Believing that appellant worked for Central, the complainant invited appellant into her home.             Appellant told her that installation of new features, such as wireless monitoring, would be “free.” Ultimately, the complainant signed a five-year alarm monitoring agreement with Capital at a higher monthly cost than her previous service with Central.
The complainant testified that, before she signed the new contract, she “kept telling him that I can't do anything without my daughter’s approval” because the daughter “tends to all of my business.”             The complainant testified that she realized appellant did not work for Central when he “presented the papers” to her. One of the documents the complainant signed was an “alarm upgrade agreement.” The complainant initialed next to the statement: “I understand that Capital Connect has not bought, taken over or is in any way partnered with my current alarm monitoring company.”

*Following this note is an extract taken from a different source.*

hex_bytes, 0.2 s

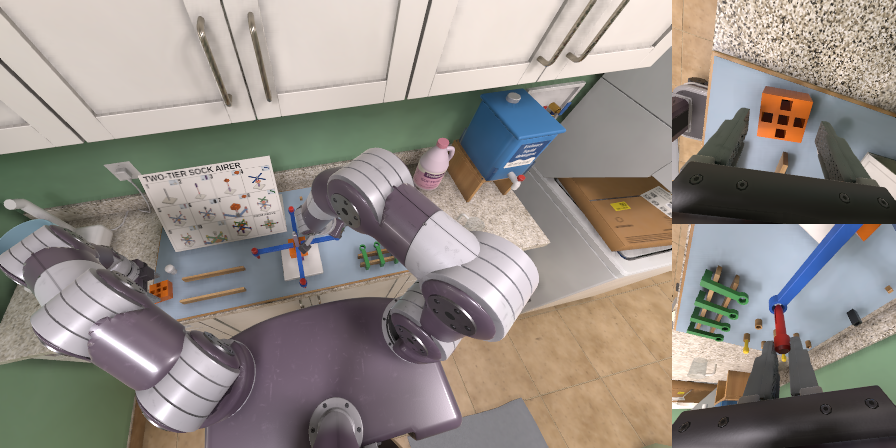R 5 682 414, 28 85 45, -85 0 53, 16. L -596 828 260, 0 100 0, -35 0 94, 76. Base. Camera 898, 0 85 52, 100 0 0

            *3 The complainant also spoke on the phone with a representative from Capital while appellant was in her home, and a recording of the call was admitted as an exhibit at trial. When the representative asked the complainant who she was paying to monitor her alarm system, the complainant said, “Central.” The representative asked whether the complainant was having a new alarm system installed because the prior company was going out of business, had been taken over, or was no longer able to perform monitoring services. The complainant responded, “No, I'm just changing it up.” Later, they had the following exchange:
Representative: Do you understand that by accepting this offer you will be changing alarm companies?
Complainant: That I will what?
Representative: You will be changing alarm companies.

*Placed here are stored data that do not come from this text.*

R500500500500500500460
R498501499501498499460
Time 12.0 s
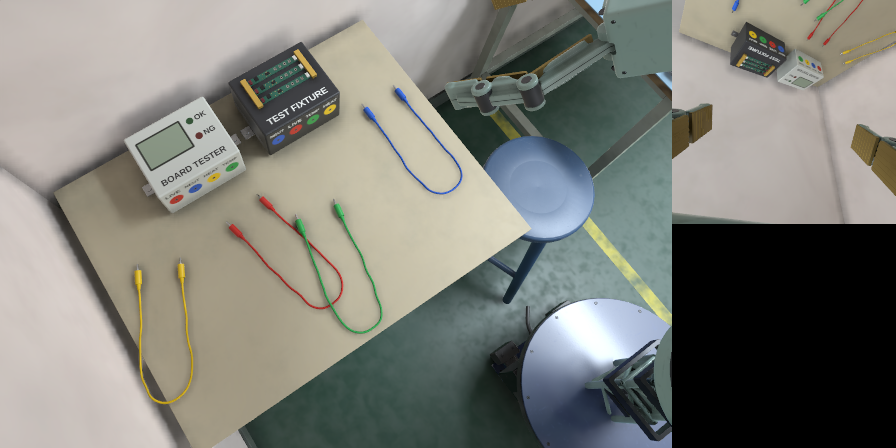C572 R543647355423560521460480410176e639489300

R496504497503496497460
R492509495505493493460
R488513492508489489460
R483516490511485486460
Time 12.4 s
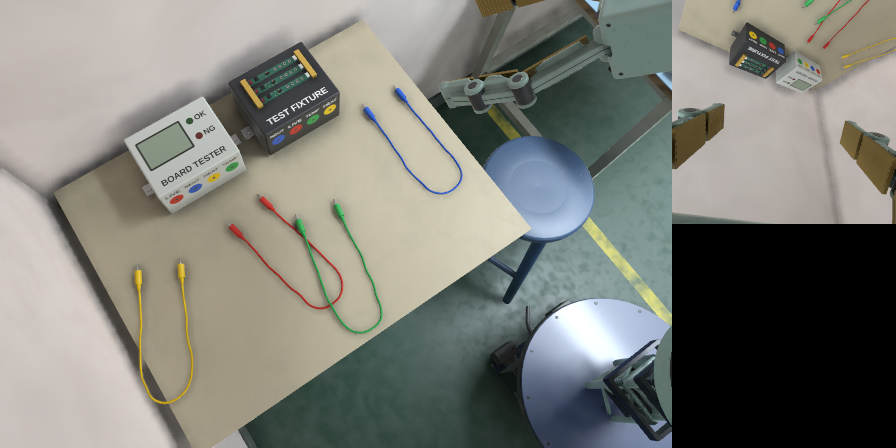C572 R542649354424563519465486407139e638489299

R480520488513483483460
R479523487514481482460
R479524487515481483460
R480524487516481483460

Complainant: I'm not understanding you.
Representative: Capital Connect is a separate company from Central and so I'm just verifying—
Complainant: Yes.
Representative: —that you understand that. Ok. Great. And you understand that moving forward that you will no longer be with Central and that your monitoring and billing will be performed by Monotronix?
Complainant: Right.2
A few days later, the complainant canceled the new contract with Capital.

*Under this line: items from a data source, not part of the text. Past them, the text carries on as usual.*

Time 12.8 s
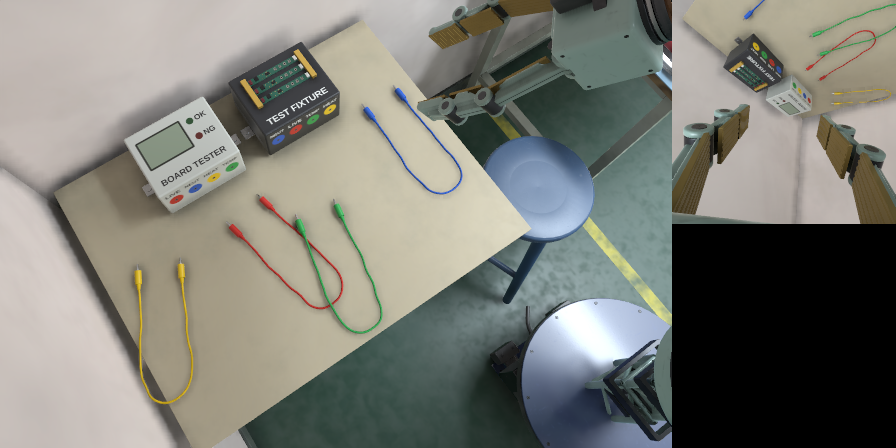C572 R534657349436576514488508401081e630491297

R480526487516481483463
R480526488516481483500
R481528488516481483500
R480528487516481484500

The State also introduced evidence regarding two additional instances when appellant had misled customers about who he worked for. The first witness testified that he was eighty years old at the time of trial. In July 2016, the witness was returning home at about 8:00 p.m. when appellant walked up to the witness in the driveway. Appellant had multiple “ID tags” or lanyards around his neck. The tags had the names of several companies, including Honeywell, Stanley, and ADT. Appellant told the witness, “I'd like to talk to you about your alarm system, your burglar alarm. I see you have Stanley.” For about thirty minutes while they were conversing, the witness thought appellant worked for Stanley—the witness’s then-current alarm monitoring company. The witness testified that appellant “probably misrepresented the fact that he was a Stanley operative.” The witness testified that by the time he signed up for the new alarm system, he knew he was dealing with Capital.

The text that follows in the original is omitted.